Not bad for a “Plan B” strategy — though I would opine that the “separate folder per camera” organization places an unnecessary burden on the workflow, since camera model can be ascertained by looking at the default file name. Perhaps a better method would be simply to put all your photos in a single folder, called “Pictures.”
Although one could argue that this, too, is an unnecessary burden, since any raw or jpg file extension already designates that the file is, indeed, a picture.
Therefore, I would suggest a more suitable “Plan B” would be to simply put every file — whether it’s a word doc, a pdf, an app or a “picture” right on your desktop — that way you have instant access to EVERYTHING.
Very clever! Maybe I will give it a try. However, something tells me that dealing with a few thousand files from Sigma DP at one time with Sigma Photo Pro can result in an instant (but slow) death – either to me or my computer.
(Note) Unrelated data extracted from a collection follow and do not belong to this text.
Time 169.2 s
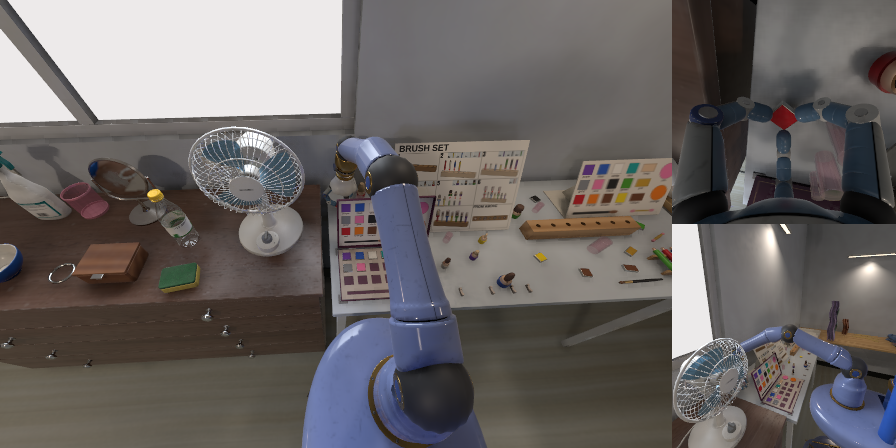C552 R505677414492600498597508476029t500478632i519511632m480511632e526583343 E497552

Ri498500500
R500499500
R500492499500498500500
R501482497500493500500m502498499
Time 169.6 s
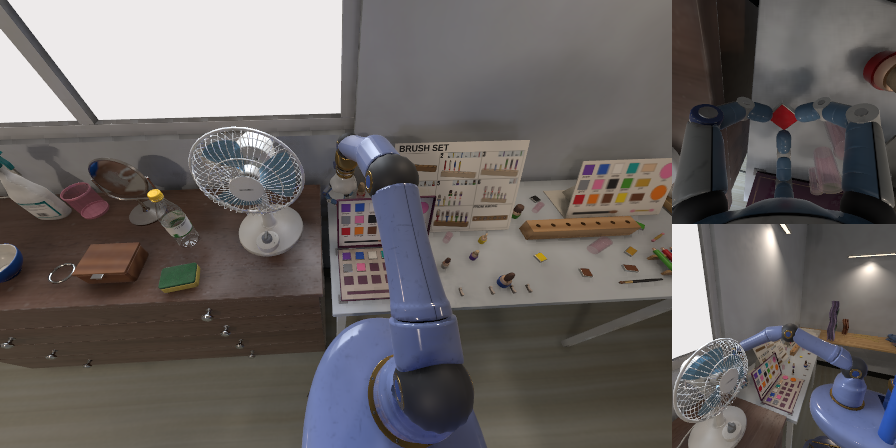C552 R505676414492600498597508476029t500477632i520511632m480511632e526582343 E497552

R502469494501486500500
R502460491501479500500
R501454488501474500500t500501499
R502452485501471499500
A supremely helpful article – well thought out and clearly articulated Lightroom database organization . Thank you!
Hi Greg
Thanks for sharing your tips. You’re absolutely right, LR is a pretty deep application but needs a workflow and organization approach, without which it becomes an unsearchable Aladdin’s Cave…
Agree with your month-to-month filing approach for the original images and their derivatives. It’s easy, straightforward, fail-proof. What it needs as a complementary tool is the use of collections to easily isolate projects and themes (mine, most often, by city). Actually, collection sets, as I have become a big believer in the power of smart collections associated with each collection…
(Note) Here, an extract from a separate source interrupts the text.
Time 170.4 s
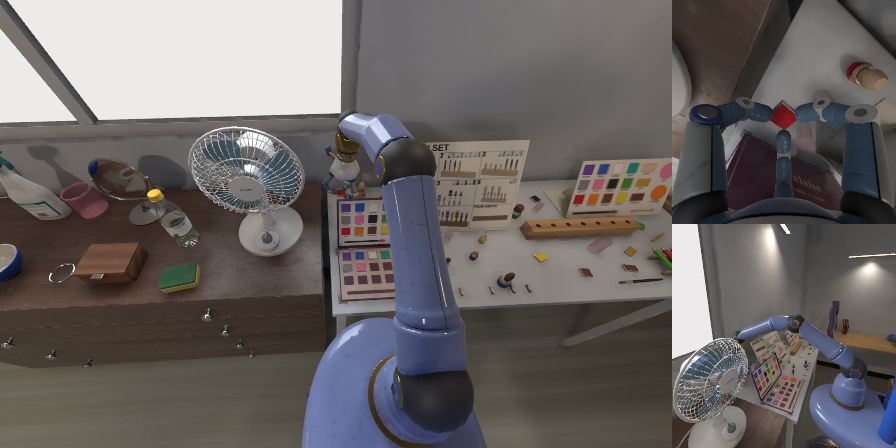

To each their own recipe to handle the workflow, and your use of flags and labels and stars is quite intriguing. To me, at least until I ‘see it’, a bit counterintuitive.
My own approach makes heavier use of Copy Names, mainly to do something you do with the stars, that is to identify degrees of processing. My images advance in stages via virtual copies, each defined first as “Original” (the go-back basis), “Basic” (the first step usually involving BW conversion and standard contrast adjustment), then “Processed” and so on to “Output” files/versions. Coupled with smart collections, and a basic “Working Set” of unfinished images, it ensures a decent amount of order in the processing flow.
Your stars, I use them more traditionally as “quality indexes”. Except I don’t try and assign stars upfront, but use them as a tool towards your “8% Rule” during editing. Roughly speaking, Basic images go through a first “Pick” editing round (approx 1 out of 3 picked, rule of thumb), and a second “1-Star” edit, again 1/3 reaching approximately a 10% cull. These are the images I feel are worth spending time on. They get virtual copied from Basic to (To-be)Processed status, and get the necessary amount of love in LR via presets and further tweaking. Once done, they all move from the WorkInProcess collection to their final resting collection.
The 1-Stars often end up published on my Flickr feed, just to have outside reactions as to which are stronger than others. I am not guided by Flickr favs, but it’s interesting to watch and I learn a lot from people’s views. Once every six months or so, the hundred/couple of hundred 1-Stars that built up over time — a body of work that is worth revisiting and editing down again. Another 1/3-1/4 cull to 2-stars, and you’re beginning to have a stronger set to look at with some happiness. Go though that some time later again, and get to 3-Star level: the ones that really had nailed it in the first place… the portfolio-type stuff. Roughly 1% of a year’s work ends up there…
What this system is not yet tested on is the necessities of multiple outputs and of external processing (I am beginning to use SilverEfex for proper grain processing, the LR grain engine is a bit weak in my mind). There too, I think Copy Names are nicely suited to the need: “SilverFX” is the copy name I assign to the JPGs outputted by the plug-in, and if I ever finally will get to building a paper website, I guess the dedicated output going to it will have its own nice Copy Name to go with it…
Just a thought or my two cents, the more we compare notes the better ideas we generate and better workflows we develop!